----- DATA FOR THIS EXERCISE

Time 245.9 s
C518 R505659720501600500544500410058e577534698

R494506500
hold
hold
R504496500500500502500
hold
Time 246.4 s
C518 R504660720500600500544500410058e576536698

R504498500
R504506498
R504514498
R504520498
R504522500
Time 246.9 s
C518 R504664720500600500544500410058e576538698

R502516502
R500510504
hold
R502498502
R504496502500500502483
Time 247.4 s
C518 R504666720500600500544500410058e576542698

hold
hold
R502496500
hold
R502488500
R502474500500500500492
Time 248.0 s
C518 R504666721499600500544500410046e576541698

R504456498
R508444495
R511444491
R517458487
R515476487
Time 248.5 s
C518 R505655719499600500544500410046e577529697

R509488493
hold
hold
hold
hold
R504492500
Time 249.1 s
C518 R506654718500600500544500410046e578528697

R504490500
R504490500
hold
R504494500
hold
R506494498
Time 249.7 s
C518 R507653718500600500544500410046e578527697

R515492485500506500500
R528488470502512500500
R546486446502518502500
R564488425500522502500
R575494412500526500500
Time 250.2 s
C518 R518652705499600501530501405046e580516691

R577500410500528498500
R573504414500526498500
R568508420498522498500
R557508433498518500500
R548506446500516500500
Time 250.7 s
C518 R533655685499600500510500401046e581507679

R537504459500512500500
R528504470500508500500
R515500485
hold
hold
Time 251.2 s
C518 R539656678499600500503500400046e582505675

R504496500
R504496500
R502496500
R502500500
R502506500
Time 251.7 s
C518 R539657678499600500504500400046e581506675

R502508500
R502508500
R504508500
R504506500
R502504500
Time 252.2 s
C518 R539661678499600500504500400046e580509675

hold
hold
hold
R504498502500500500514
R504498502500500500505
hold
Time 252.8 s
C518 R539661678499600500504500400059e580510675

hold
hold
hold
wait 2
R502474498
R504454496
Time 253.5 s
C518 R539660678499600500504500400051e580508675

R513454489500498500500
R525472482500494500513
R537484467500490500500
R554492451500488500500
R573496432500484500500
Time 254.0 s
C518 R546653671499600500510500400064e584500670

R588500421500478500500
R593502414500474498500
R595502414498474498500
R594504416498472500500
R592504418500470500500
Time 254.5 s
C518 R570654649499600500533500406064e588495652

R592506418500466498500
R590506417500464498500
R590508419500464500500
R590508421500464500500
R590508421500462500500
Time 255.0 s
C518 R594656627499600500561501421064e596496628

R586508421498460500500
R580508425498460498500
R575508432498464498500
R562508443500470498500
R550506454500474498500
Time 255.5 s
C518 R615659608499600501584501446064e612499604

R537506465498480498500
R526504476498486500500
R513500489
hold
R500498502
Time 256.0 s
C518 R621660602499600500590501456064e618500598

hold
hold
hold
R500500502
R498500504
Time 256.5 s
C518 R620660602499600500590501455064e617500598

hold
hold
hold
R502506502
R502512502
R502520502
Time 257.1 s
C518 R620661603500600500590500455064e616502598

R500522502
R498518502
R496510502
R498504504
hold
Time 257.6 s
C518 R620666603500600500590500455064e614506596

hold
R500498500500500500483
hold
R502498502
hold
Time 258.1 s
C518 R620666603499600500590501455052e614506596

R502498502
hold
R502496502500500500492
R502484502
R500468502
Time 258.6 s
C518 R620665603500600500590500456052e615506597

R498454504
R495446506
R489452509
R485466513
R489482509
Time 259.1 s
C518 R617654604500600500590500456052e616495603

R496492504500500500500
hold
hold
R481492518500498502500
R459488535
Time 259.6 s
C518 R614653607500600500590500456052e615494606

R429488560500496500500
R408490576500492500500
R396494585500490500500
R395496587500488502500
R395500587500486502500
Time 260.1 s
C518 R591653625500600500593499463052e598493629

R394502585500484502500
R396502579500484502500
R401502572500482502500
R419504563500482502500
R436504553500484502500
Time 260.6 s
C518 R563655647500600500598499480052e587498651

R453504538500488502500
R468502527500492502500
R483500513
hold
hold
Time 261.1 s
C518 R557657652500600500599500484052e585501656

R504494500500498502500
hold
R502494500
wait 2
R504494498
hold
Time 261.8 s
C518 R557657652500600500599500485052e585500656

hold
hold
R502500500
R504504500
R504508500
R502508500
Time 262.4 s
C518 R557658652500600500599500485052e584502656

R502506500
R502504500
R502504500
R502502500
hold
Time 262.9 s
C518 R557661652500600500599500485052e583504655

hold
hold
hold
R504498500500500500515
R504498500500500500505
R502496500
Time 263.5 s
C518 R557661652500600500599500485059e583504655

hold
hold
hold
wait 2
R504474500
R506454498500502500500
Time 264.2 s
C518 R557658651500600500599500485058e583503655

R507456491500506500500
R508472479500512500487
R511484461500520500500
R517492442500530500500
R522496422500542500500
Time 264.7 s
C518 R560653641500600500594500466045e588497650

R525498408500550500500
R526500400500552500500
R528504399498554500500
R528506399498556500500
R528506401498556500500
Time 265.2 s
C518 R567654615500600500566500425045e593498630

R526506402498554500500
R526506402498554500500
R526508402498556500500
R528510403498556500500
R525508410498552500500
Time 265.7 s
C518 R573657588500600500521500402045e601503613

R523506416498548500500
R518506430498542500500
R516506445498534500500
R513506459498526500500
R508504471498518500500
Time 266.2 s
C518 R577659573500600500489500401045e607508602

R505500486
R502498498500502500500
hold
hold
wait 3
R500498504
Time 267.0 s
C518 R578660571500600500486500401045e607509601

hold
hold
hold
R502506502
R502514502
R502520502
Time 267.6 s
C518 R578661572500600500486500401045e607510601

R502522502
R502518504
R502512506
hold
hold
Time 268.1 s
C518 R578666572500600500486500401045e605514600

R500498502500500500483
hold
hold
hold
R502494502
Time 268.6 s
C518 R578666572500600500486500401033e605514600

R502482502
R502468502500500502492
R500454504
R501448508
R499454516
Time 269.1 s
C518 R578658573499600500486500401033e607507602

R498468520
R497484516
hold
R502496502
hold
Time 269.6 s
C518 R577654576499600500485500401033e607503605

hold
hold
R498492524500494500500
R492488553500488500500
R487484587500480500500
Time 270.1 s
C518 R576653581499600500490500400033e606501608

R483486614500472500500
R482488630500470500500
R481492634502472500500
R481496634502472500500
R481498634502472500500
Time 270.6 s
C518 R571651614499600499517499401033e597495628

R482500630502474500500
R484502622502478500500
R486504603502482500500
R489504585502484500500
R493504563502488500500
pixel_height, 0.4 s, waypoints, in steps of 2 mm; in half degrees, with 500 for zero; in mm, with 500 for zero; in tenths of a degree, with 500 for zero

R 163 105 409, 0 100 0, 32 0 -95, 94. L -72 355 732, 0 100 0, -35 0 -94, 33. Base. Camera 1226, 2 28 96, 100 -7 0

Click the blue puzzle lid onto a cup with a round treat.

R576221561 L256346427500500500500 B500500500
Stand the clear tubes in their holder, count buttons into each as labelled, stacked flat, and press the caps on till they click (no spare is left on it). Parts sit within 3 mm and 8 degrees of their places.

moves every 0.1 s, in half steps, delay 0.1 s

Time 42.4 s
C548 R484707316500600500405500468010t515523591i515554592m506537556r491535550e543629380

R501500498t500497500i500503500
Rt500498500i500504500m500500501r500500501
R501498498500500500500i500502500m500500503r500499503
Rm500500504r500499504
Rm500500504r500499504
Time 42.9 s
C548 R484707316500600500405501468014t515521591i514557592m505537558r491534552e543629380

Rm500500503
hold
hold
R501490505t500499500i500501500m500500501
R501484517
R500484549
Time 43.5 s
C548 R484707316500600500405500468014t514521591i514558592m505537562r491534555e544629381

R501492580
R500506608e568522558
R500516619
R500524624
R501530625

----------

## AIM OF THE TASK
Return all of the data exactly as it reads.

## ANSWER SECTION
Time 245.9 s
C518 R505659720501600500544500410058e577534698

R494506500
hold
hold
R504496500500500502500
hold
Time 246.4 s
C518 R504660720500600500544500410058e576536698

R504498500
R504506498
R504514498
R504520498
R504522500
Time 246.9 s
C518 R504664720500600500544500410058e576538698

R502516502
R500510504
hold
R502498502
R504496502500500502483
Time 247.4 s
C518 R504666720500600500544500410058e576542698

hold
hold
R502496500
hold
R502488500
R502474500500500500492
Time 248.0 s
C518 R504666721499600500544500410046e576541698

R504456498
R508444495
R511444491
R517458487
R515476487
Time 248.5 s
C518 R505655719499600500544500410046e577529697

R509488493
hold
hold
hold
hold
R504492500
Time 249.1 s
C518 R506654718500600500544500410046e578528697

R504490500
R504490500
hold
R504494500
hold
R506494498
Time 249.7 s
C518 R507653718500600500544500410046e578527697

R515492485500506500500
R528488470502512500500
R546486446502518502500
R564488425500522502500
R575494412500526500500
Time 250.2 s
C518 R518652705499600501530501405046e580516691

R577500410500528498500
R573504414500526498500
R568508420498522498500
R557508433498518500500
R548506446500516500500
Time 250.7 s
C518 R533655685499600500510500401046e581507679

R537504459500512500500
R528504470500508500500
R515500485
hold
hold
Time 251.2 s
C518 R539656678499600500503500400046e582505675

R504496500
R504496500
R502496500
R502500500
R502506500
Time 251.7 s
C518 R539657678499600500504500400046e581506675

R502508500
R502508500
R504508500
R504506500
R502504500
Time 252.2 s
C518 R539661678499600500504500400046e580509675

hold
hold
hold
R504498502500500500514
R504498502500500500505
hold
Time 252.8 s
C518 R539661678499600500504500400059e580510675

hold
hold
hold
wait 2
R502474498
R504454496
Time 253.5 s
C518 R539660678499600500504500400051e580508675

R513454489500498500500
R525472482500494500513
R537484467500490500500
R554492451500488500500
R573496432500484500500
Time 254.0 s
C518 R546653671499600500510500400064e584500670

R588500421500478500500
R593502414500474498500
R595502414498474498500
R594504416498472500500
R592504418500470500500
Time 254.5 s
C518 R570654649499600500533500406064e588495652

R592506418500466498500
R590506417500464498500
R590508419500464500500
R590508421500464500500
R590508421500462500500
Time 255.0 s
C518 R594656627499600500561501421064e596496628

R586508421498460500500
R580508425498460498500
R575508432498464498500
R562508443500470498500
R550506454500474498500
Time 255.5 s
C518 R615659608499600501584501446064e612499604

R537506465498480498500
R526504476498486500500
R513500489
hold
R500498502
Time 256.0 s
C518 R621660602499600500590501456064e618500598

hold
hold
hold
R500500502
R498500504
Time 256.5 s
C518 R620660602499600500590501455064e617500598

hold
hold
hold
R502506502
R502512502
R502520502
Time 257.1 s
C518 R620661603500600500590500455064e616502598

R500522502
R498518502
R496510502
R498504504
hold
Time 257.6 s
C518 R620666603500600500590500455064e614506596

hold
R500498500500500500483
hold
R502498502
hold
Time 258.1 s
C518 R620666603499600500590501455052e614506596

R502498502
hold
R502496502500500500492
R502484502
R500468502
Time 258.6 s
C518 R620665603500600500590500456052e615506597

R498454504
R495446506
R489452509
R485466513
R489482509
Time 259.1 s
C518 R617654604500600500590500456052e616495603

R496492504500500500500
hold
hold
R481492518500498502500
R459488535
Time 259.6 s
C518 R614653607500600500590500456052e615494606

R429488560500496500500
R408490576500492500500
R396494585500490500500
R395496587500488502500
R395500587500486502500
Time 260.1 s
C518 R591653625500600500593499463052e598493629

R394502585500484502500
R396502579500484502500
R401502572500482502500
R419504563500482502500
R436504553500484502500
Time 260.6 s
C518 R563655647500600500598499480052e587498651

R453504538500488502500
R468502527500492502500
R483500513
hold
hold
Time 261.1 s
C518 R557657652500600500599500484052e585501656

R504494500500498502500
hold
R502494500
wait 2
R504494498
hold
Time 261.8 s
C518 R557657652500600500599500485052e585500656

hold
hold
R502500500
R504504500
R504508500
R502508500
Time 262.4 s
C518 R557658652500600500599500485052e584502656

R502506500
R502504500
R502504500
R502502500
hold
Time 262.9 s
C518 R557661652500600500599500485052e583504655

hold
hold
hold
R504498500500500500515
R504498500500500500505
R502496500
Time 263.5 s
C518 R557661652500600500599500485059e583504655

hold
hold
hold
wait 2
R504474500
R506454498500502500500
Time 264.2 s
C518 R557658651500600500599500485058e583503655

R507456491500506500500
R508472479500512500487
R511484461500520500500
R517492442500530500500
R522496422500542500500
Time 264.7 s
C518 R560653641500600500594500466045e588497650

R525498408500550500500
R526500400500552500500
R528504399498554500500
R528506399498556500500
R528506401498556500500
Time 265.2 s
C518 R567654615500600500566500425045e593498630

R526506402498554500500
R526506402498554500500
R526508402498556500500
R528510403498556500500
R525508410498552500500
Time 265.7 s
C518 R573657588500600500521500402045e601503613

R523506416498548500500
R518506430498542500500
R516506445498534500500
R513506459498526500500
R508504471498518500500
Time 266.2 s
C518 R577659573500600500489500401045e607508602

R505500486
R502498498500502500500
hold
hold
wait 3
R500498504
Time 267.0 s
C518 R578660571500600500486500401045e607509601

hold
hold
hold
R502506502
R502514502
R502520502
Time 267.6 s
C518 R578661572500600500486500401045e607510601

R502522502
R502518504
R502512506
hold
hold
Time 268.1 s
C518 R578666572500600500486500401045e605514600

R500498502500500500483
hold
hold
hold
R502494502
Time 268.6 s
C518 R578666572500600500486500401033e605514600

R502482502
R502468502500500502492
R500454504
R501448508
R499454516
Time 269.1 s
C518 R578658573499600500486500401033e607507602

R498468520
R497484516
hold
R502496502
hold
Time 269.6 s
C518 R577654576499600500485500401033e607503605

hold
hold
R498492524500494500500
R492488553500488500500
R487484587500480500500
Time 270.1 s
C518 R576653581499600500490500400033e606501608

R483486614500472500500
R482488630500470500500
R481492634502472500500
R481496634502472500500
R481498634502472500500
Time 270.6 s
C518 R571651614499600499517499401033e597495628

R482500630502474500500
R484502622502478500500
R486504603502482500500
R489504585502484500500
R493504563502488500500
pixel_height, 0.4 s, waypoints, in steps of 2 mm; in half degrees, with 500 for zero; in mm, with 500 for zero; in tenths of a degree, with 500 for zero

R 163 105 409, 0 100 0, 32 0 -95, 94. L -72 355 732, 0 100 0, -35 0 -94, 33. Base. Camera 1226, 2 28 96, 100 -7 0

Click the blue puzzle lid onto a cup with a round treat.

R576221561 L256346427500500500500 B500500500
Stand the clear tubes in their holder, count buttons into each as labelled, stacked flat, and press the caps on till they click (no spare is left on it). Parts sit within 3 mm and 8 degrees of their places.

moves every 0.1 s, in half steps, delay 0.1 s

Time 42.4 s
C548 R484707316500600500405500468010t515523591i515554592m506537556r491535550e543629380

R501500498t500497500i500503500
Rt500498500i500504500m500500501r500500501
R501498498500500500500i500502500m500500503r500499503
Rm500500504r500499504
Rm500500504r500499504
Time 42.9 s
C548 R484707316500600500405501468014t515521591i514557592m505537558r491534552e543629380

Rm500500503
hold
hold
R501490505t500499500i500501500m500500501
R501484517
R500484549
Time 43.5 s
C548 R484707316500600500405500468014t514521591i514558592m505537562r491534555e544629381

R501492580
R500506608e568522558
R500516619
R500524624
R501530625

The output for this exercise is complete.